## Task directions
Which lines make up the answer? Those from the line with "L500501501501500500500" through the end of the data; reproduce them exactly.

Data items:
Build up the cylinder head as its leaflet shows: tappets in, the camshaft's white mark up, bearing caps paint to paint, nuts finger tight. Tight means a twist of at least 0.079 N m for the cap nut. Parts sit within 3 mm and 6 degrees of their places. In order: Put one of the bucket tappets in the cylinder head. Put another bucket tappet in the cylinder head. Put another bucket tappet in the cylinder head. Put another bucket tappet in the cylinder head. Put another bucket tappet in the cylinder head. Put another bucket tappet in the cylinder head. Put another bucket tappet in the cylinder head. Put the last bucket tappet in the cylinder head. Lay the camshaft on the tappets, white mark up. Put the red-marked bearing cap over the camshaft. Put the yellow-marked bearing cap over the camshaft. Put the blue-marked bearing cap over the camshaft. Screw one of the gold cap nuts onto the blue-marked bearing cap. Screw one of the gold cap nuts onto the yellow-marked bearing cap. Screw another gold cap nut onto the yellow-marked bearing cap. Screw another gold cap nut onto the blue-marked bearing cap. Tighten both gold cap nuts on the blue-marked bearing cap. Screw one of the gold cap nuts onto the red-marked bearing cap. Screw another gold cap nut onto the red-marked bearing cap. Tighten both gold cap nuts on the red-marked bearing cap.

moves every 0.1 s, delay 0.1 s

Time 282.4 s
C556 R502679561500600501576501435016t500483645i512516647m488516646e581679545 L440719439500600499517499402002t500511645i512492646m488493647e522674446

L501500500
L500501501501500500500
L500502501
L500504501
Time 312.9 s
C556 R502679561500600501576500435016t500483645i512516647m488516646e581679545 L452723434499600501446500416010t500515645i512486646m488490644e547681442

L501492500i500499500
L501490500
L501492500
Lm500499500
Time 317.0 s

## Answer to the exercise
L500501501501500500500
L500502501
L500504501
Time 312.9 s
C556 R502679561500600501576500435016t500483645i512516647m488516646e581679545 L452723434499600501446500416010t500515645i512486646m488490644e547681442

L501492500i500499500
L501490500
L501492500
Lm500499500
Time 317.0 s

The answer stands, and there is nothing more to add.